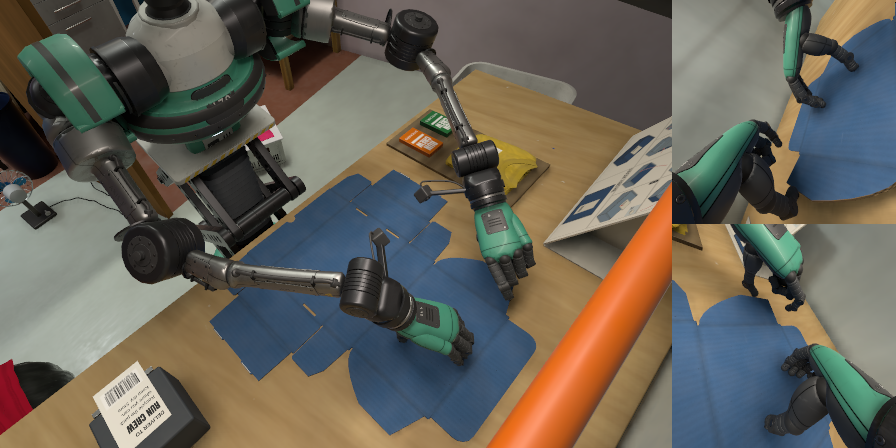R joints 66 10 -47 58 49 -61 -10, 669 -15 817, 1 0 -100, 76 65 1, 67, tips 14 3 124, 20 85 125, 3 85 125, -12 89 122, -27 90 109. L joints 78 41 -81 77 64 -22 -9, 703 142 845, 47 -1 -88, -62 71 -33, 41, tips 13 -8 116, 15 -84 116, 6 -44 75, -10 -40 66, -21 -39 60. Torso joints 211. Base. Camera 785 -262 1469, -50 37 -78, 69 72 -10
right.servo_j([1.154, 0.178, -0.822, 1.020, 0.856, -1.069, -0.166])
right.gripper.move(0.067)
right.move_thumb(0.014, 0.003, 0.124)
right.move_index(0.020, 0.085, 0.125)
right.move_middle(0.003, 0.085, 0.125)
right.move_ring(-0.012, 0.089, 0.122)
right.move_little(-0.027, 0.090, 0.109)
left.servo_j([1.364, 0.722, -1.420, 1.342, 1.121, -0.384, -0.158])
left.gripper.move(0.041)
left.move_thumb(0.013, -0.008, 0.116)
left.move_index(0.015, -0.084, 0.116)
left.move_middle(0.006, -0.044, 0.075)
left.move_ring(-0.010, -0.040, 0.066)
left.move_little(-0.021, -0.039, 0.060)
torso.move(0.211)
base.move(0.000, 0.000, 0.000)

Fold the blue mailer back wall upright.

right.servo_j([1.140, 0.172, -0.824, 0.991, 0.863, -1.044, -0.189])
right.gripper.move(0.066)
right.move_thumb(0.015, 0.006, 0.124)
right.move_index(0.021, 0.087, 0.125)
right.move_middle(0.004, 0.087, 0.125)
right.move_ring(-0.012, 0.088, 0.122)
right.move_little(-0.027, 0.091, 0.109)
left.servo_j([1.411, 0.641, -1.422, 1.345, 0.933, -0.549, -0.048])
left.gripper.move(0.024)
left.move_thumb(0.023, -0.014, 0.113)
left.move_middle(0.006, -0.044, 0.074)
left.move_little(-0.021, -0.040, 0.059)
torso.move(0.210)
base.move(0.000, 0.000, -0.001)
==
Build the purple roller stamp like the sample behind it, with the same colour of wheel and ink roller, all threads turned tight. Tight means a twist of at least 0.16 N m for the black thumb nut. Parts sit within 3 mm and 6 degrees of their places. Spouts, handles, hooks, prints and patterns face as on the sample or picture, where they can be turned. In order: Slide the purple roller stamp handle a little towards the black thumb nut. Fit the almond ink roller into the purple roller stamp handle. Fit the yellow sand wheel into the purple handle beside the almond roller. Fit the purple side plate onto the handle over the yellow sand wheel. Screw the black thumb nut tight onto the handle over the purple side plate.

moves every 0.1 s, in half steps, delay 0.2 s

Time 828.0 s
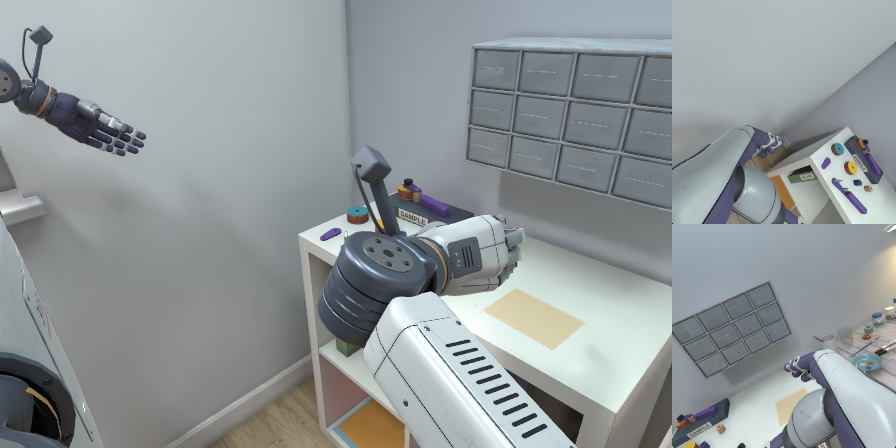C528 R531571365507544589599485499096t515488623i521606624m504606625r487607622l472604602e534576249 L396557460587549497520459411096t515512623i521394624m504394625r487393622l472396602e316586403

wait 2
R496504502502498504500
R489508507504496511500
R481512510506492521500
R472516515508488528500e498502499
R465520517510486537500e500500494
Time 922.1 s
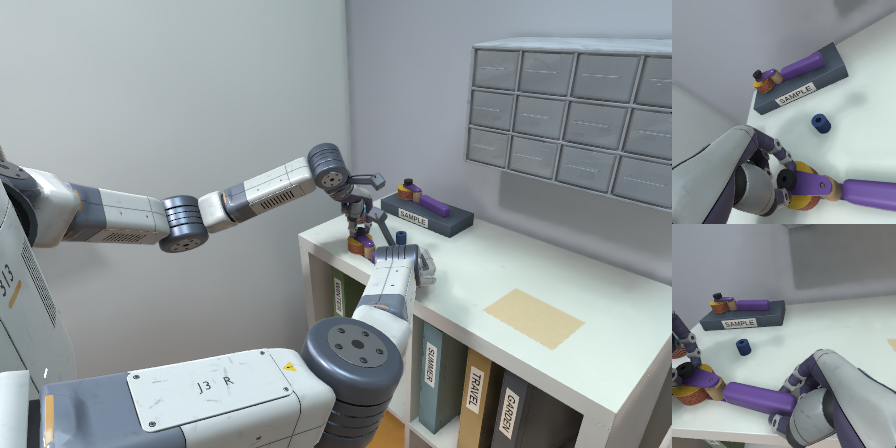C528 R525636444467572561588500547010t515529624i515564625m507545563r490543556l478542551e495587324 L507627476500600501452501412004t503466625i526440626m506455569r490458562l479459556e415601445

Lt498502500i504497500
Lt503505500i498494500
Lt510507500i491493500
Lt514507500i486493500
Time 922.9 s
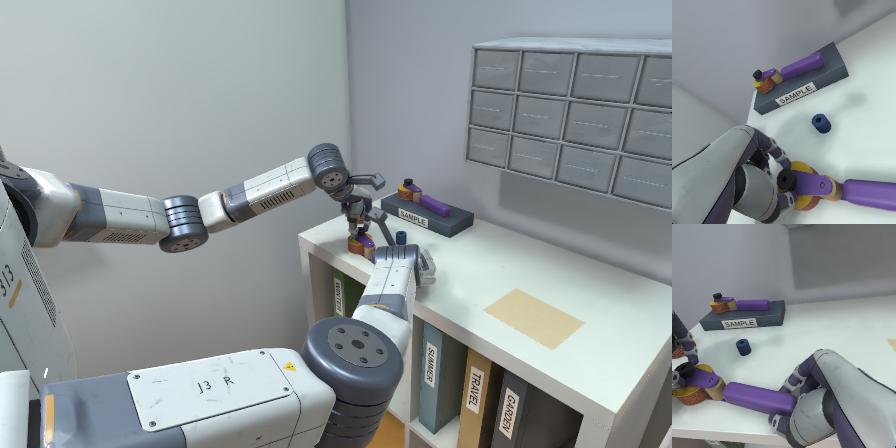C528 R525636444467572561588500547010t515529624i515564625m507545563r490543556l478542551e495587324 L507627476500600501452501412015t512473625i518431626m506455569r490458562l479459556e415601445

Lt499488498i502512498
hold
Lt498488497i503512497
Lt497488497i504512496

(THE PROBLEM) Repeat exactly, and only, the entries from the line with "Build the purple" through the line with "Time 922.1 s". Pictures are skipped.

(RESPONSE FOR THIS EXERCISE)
Build the purple roller stamp like the sample behind it, with the same colour of wheel and ink roller, all threads turned tight. Tight means a twist of at least 0.16 N m for the black thumb nut. Parts sit within 3 mm and 6 degrees of their places. Spouts, handles, hooks, prints and patterns face as on the sample or picture, where they can be turned. In order: Slide the purple roller stamp handle a little towards the black thumb nut. Fit the almond ink roller into the purple roller stamp handle. Fit the yellow sand wheel into the purple handle beside the almond roller. Fit the purple side plate onto the handle over the yellow sand wheel. Screw the black thumb nut tight onto the handle over the purple side plate.

moves every 0.1 s, in half steps, delay 0.2 s

Time 828.0 s
C528 R531571365507544589599485499096t515488623i521606624m504606625r487607622l472604602e534576249 L396557460587549497520459411096t515512623i521394624m504394625r487393622l472396602e316586403

wait 2
R496504502502498504500
R489508507504496511500
R481512510506492521500
R472516515508488528500e498502499
R465520517510486537500e500500494
Time 922.1 s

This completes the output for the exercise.